デスメタルでは各パートが一体となって形成するリフとリズムが特に重要な役割をもつ。
最も主張の強いパートはギターの場合が多い。スラッシュメタルのようにリズムを刻むリフも多くあるが、蠢くような高速の単音リフや不気味なコードワークをジャンル固有の特徴としている。単音を左右で2本重ねてコードを作るパターンを多く用いるため、ツインギター/ツインリード編成のバンドが非常に多い。生粋のデスメタルにおいてはメロディアスといえるほどに流麗なギターリフは少ないが、独自の雰囲気を持ったリードを執ることが多い。また、モービッド・エンジェルやオビチュアリーなどギターソロに独自のメロディを盛り込んで個性を持たせているバンドも数多くいる。
ベースはギターの低音域を支えるだけの単純で目立たないものも多いが、Cannibal Corpseのようにテクニカルに動き回るベースリフを入れたり、ツインギターにあわせて高音を弾いてトリプルリードのような進行を作ったりするなど、幅広く用いられている。
ヴォーカルは他の音楽ジャンルと異なり、メロディをほとんどもたず、『歌詞をともなったリズム楽器』としての役割のほうが強い。

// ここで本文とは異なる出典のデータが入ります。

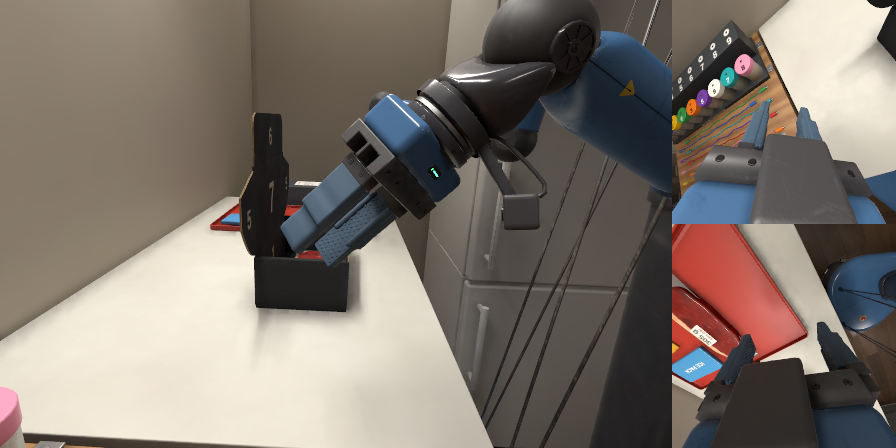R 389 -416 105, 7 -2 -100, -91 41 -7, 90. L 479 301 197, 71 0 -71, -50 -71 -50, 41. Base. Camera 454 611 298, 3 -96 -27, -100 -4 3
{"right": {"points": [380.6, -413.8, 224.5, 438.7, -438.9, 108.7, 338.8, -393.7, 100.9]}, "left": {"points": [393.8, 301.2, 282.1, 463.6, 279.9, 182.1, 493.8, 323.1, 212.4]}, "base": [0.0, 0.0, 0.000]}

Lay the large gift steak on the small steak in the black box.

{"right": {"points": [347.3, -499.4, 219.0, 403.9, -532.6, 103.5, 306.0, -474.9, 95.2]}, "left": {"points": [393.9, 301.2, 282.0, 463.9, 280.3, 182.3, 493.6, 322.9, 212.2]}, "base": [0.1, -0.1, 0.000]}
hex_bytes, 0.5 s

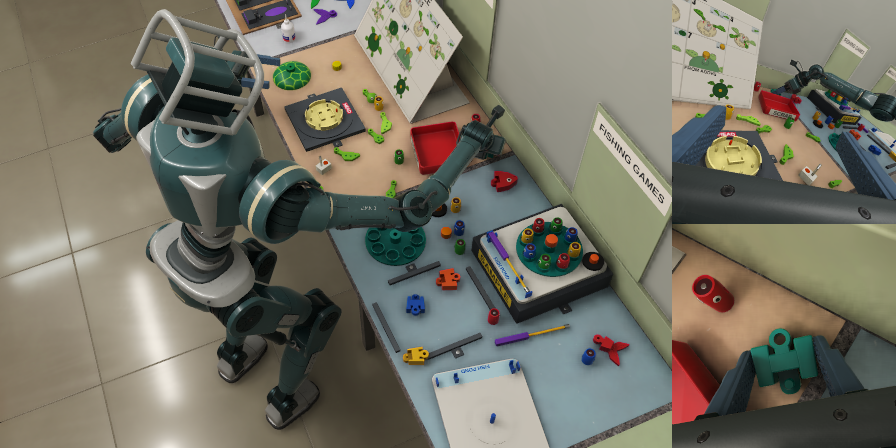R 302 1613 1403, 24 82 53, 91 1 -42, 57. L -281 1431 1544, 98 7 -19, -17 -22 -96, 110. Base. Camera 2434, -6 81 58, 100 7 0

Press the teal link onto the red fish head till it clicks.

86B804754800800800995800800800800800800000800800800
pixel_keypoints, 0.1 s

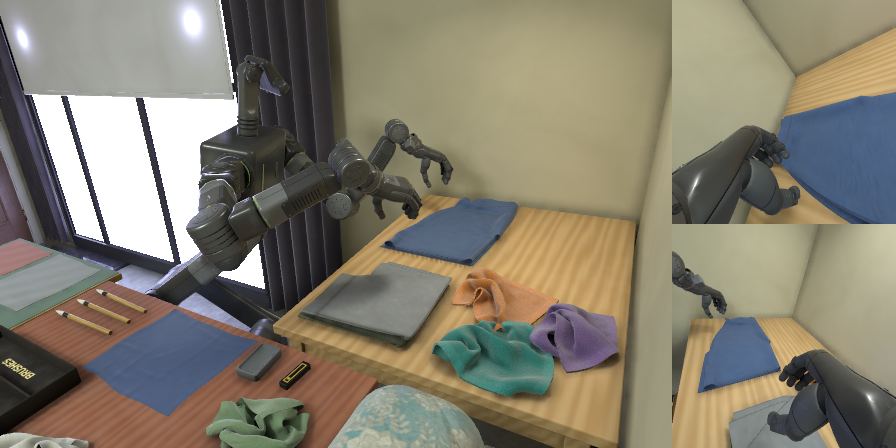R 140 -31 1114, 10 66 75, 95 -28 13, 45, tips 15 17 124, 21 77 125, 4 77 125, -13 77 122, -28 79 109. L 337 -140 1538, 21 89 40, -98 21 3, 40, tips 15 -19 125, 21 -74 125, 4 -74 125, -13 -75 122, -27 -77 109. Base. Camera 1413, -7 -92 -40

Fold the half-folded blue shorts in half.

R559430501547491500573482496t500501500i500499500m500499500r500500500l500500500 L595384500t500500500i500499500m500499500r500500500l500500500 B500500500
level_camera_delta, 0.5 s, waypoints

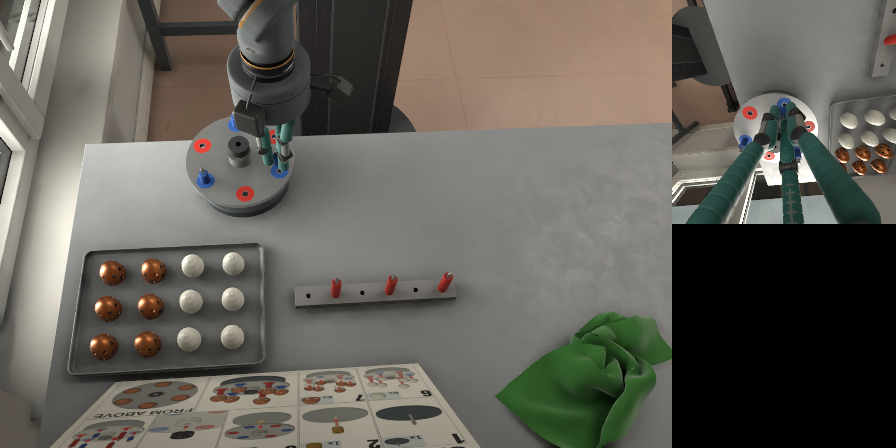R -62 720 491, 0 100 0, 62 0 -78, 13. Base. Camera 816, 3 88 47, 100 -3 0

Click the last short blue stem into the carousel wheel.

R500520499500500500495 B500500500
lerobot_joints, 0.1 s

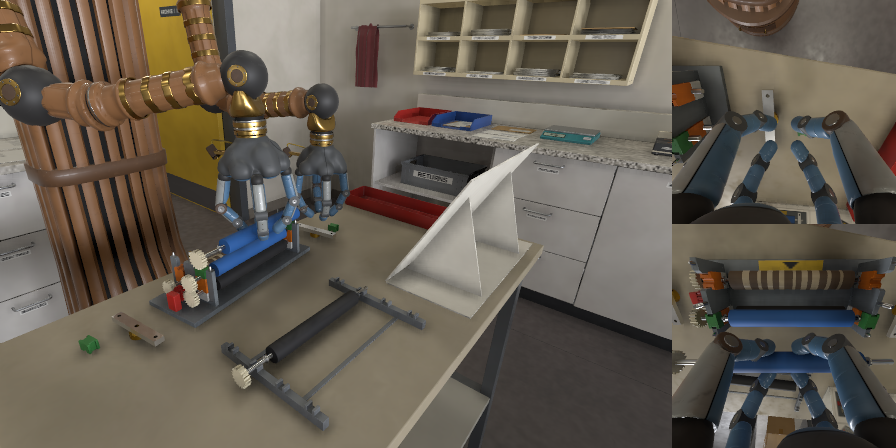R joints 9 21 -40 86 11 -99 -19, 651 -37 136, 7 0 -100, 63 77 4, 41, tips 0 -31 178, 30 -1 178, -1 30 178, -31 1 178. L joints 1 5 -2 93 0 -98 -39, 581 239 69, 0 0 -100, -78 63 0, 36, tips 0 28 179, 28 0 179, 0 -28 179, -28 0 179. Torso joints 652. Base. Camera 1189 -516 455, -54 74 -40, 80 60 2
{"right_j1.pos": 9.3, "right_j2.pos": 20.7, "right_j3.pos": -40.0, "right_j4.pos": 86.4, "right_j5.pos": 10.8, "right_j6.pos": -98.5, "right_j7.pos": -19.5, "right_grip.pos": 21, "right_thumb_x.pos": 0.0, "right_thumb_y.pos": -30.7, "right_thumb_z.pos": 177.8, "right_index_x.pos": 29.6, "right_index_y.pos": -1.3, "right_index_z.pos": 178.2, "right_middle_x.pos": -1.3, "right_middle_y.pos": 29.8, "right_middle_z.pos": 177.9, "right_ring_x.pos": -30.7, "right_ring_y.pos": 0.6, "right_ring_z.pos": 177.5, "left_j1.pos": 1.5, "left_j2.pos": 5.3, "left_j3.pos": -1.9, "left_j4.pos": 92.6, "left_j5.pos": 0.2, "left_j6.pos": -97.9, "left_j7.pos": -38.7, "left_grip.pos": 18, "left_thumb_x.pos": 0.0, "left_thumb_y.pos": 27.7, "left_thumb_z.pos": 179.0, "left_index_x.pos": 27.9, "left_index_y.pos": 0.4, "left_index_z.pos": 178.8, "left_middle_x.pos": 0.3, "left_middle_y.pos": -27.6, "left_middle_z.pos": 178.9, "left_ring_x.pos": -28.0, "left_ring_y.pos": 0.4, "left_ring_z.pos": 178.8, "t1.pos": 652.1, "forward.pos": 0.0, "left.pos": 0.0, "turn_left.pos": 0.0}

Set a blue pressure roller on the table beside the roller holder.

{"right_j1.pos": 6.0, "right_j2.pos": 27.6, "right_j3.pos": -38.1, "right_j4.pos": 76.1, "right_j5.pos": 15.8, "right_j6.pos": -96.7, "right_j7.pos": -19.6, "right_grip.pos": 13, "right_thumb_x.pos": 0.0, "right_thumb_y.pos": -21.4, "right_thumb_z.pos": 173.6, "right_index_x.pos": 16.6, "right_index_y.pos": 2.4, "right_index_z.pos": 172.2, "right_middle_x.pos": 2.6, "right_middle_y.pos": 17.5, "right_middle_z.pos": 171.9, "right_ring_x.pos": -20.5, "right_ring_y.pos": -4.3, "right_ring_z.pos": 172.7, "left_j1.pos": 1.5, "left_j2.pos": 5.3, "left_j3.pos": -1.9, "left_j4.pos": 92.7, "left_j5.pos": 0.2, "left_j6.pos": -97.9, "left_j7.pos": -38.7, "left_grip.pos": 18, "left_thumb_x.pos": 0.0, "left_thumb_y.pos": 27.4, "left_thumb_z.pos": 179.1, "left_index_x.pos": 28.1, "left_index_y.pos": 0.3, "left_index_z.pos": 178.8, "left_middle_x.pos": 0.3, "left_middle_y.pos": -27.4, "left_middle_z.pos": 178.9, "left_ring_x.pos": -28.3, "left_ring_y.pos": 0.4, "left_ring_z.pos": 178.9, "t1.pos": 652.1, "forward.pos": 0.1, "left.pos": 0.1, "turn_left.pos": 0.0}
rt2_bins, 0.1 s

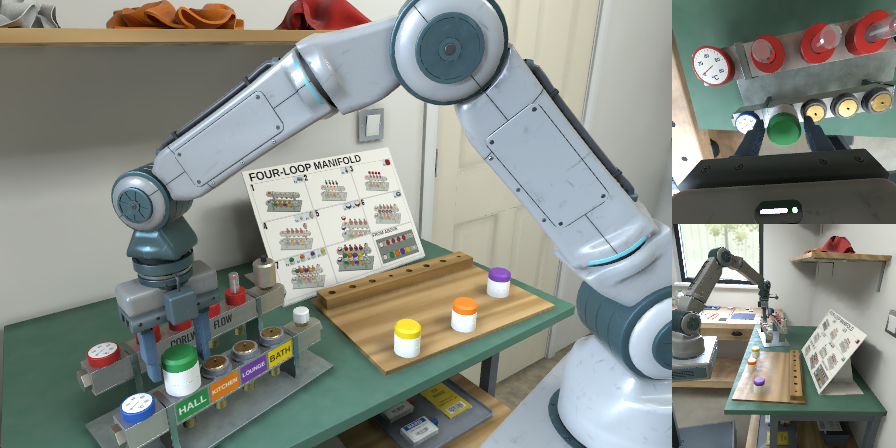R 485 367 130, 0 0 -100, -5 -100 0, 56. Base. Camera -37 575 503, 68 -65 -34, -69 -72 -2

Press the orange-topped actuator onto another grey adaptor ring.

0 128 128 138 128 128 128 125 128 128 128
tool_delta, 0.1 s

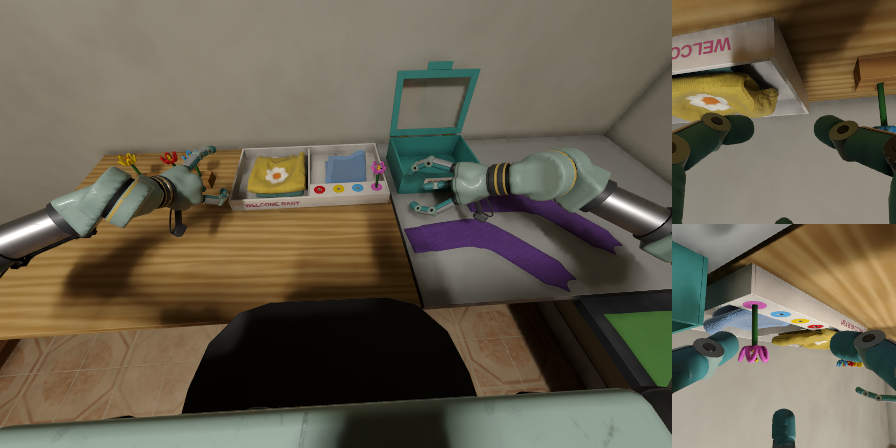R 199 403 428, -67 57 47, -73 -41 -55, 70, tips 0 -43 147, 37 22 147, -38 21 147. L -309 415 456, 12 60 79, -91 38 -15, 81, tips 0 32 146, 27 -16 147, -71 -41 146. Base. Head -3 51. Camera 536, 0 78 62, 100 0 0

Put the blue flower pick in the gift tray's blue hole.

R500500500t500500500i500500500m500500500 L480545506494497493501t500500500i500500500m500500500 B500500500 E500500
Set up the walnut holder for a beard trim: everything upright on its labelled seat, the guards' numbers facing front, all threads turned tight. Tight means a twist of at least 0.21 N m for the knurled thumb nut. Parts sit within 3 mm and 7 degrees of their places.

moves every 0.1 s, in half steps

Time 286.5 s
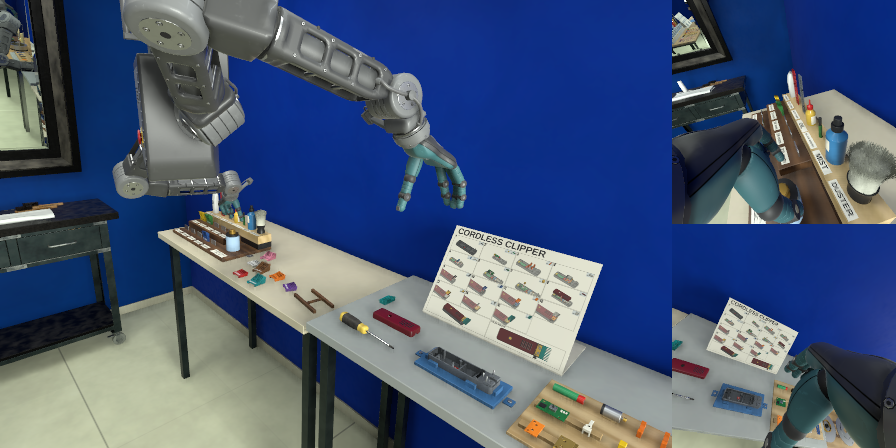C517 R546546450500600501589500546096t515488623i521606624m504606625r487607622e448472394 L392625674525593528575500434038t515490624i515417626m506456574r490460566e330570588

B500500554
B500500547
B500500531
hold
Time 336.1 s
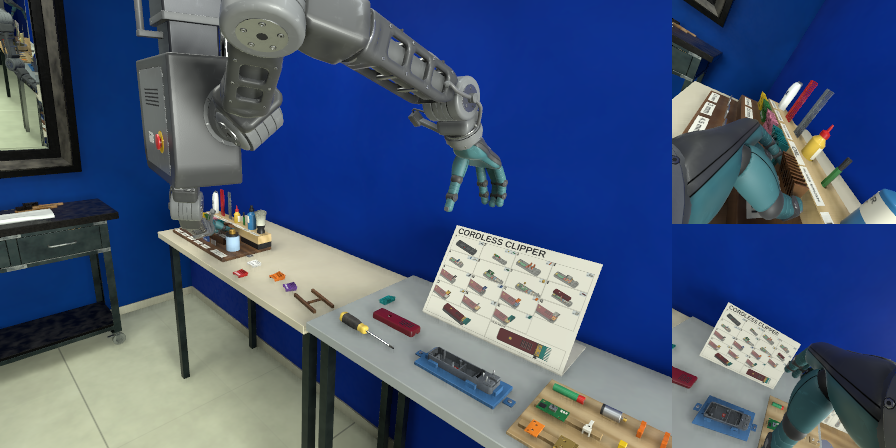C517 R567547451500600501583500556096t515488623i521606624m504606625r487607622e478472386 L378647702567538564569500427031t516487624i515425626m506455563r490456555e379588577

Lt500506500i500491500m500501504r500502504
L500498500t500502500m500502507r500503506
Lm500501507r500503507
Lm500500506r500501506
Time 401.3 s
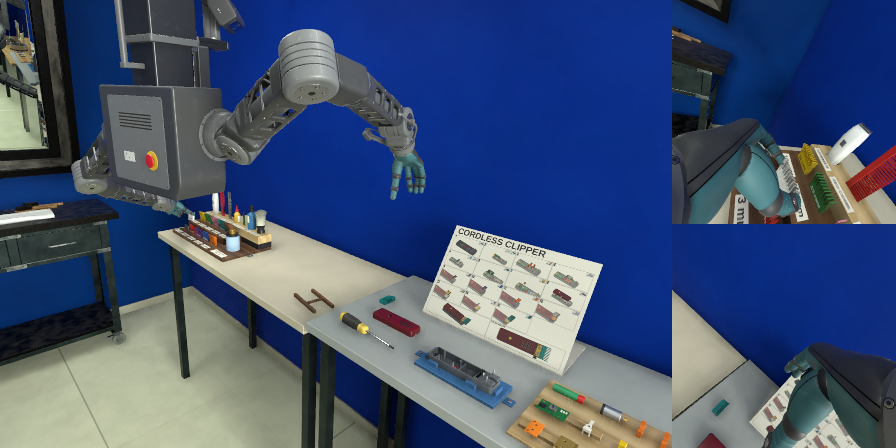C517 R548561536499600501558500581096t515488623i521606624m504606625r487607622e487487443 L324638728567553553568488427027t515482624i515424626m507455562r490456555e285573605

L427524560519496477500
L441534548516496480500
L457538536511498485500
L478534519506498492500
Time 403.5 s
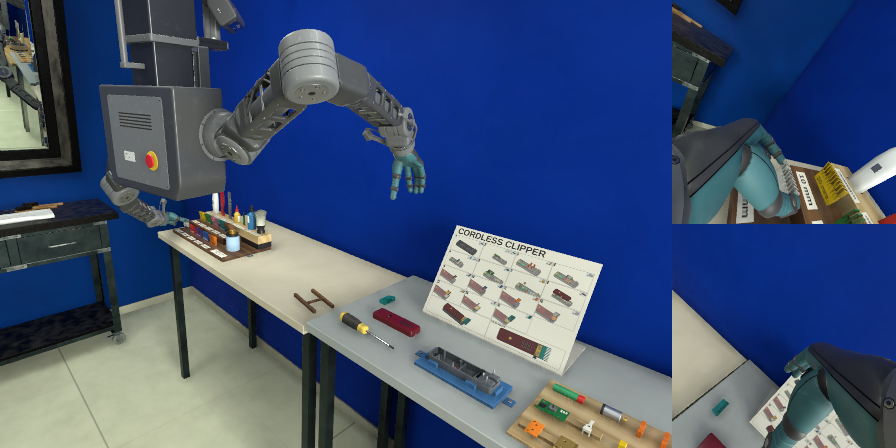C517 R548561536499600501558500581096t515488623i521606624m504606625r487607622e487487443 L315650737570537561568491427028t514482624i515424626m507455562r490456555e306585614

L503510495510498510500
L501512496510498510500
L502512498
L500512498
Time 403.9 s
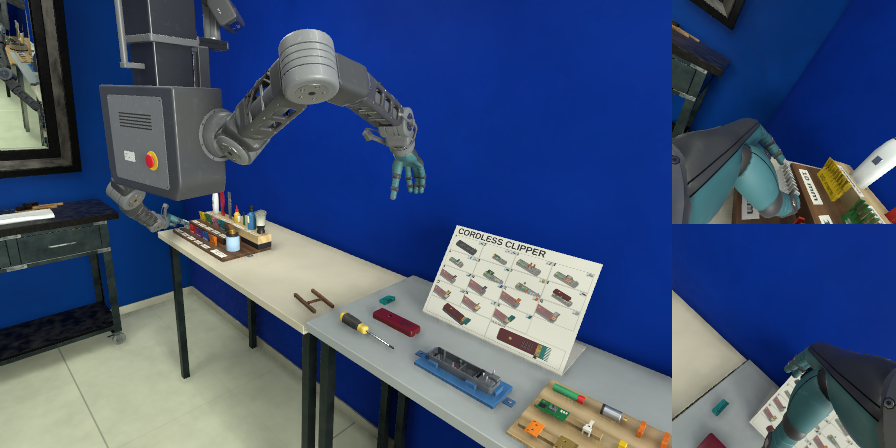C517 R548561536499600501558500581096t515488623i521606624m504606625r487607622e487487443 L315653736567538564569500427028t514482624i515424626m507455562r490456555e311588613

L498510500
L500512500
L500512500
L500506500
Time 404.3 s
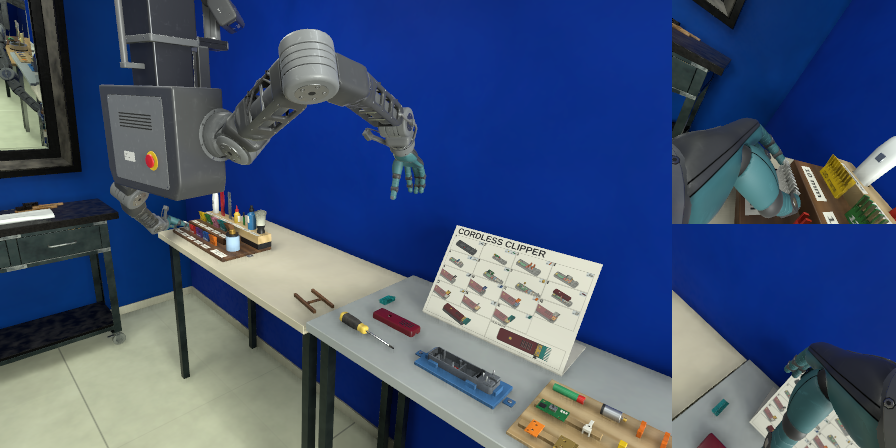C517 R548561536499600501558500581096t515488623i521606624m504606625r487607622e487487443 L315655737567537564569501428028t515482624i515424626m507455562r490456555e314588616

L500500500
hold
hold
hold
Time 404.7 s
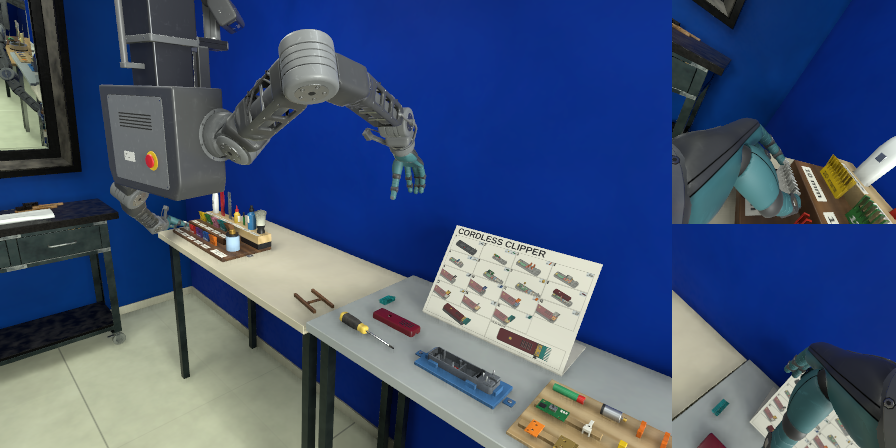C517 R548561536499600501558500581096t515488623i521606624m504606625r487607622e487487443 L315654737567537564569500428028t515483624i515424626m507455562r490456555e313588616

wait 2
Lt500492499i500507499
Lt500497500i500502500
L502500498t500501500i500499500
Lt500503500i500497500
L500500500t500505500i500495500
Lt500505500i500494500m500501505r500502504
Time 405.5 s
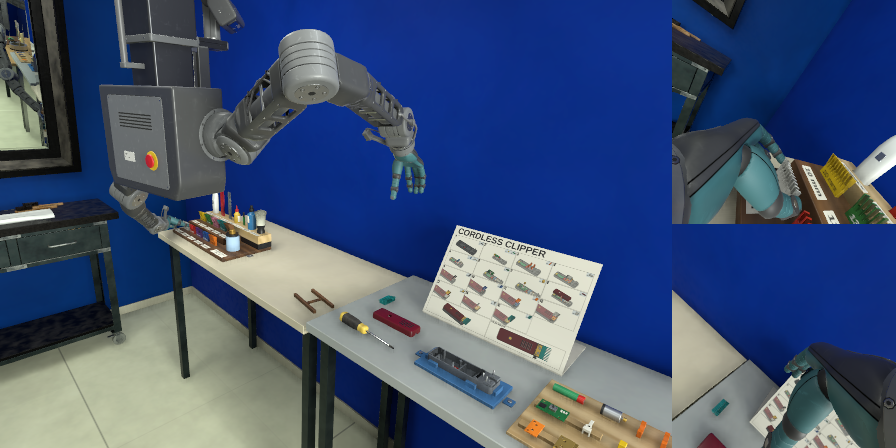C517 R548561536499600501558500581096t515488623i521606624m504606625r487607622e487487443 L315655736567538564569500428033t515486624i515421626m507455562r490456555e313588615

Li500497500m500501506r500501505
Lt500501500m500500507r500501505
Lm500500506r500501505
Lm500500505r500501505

叫ぶといってもスタイルは様々で、太い低音、掠れた低音、中音域の絶叫、嗚咽のような咆哮、ゴロゴロとした超低音(ガテュラルなどと呼ばれる)など、多岐に渡る。
またそれら全てを支えるドラムは特に重要な役割をもつパートで、ドラマーの個性と音作りが曲の雰囲気を左右する事もある。デスメタル特有のギターリフは単体では決まったリズムを持たない場合が多く、そういったリフはドラムが全てを牽引することになるためである。
初期のデスメタル、特にアメリカのものは、ルーツであるスラッシュメタルの影響が大きかった。また、グラインドコアとデスメタルは、互いに影響を与えつつ発展して来たジャンルだが、最近は特にグラインドコア寄りのアプローチを示すバンドも多く、厳密に両者の区別をつけるのは難しい。グラインドコア、ファストコアに比べれば体感速度は劣るが、デスメタルのドラムプレイは他のエクストリーム・ミュージックと比べてもBPMが高いものが多い。
[編集] デスメタルの歴史
[編集] 1980年代
デスメタルは1980年代後半に、スラッシュメタルの影響下生まれた。中でもカリフォルニアのポゼストは、デスメタルの成立に大きな影響をあたえている。ポゼスト自体がデスメタルと呼ばれることはほとんど無いが、複雑な展開や悪魔的な歌詞は、後にデスメタルと呼ばれる音楽の原点になっている。ポゼストの1stアルバムには、「Death Metal」というタイトルの曲も入っている。スラッシュメタルとデスメタルの架け橋となったバンドは他に、セルティック・フロスト、スローター、マスターなどがいる。また、デスメタルと直接の関係は無いものの、ソドムやスレイヤーもデスメタルのルーツとして挙げることができる。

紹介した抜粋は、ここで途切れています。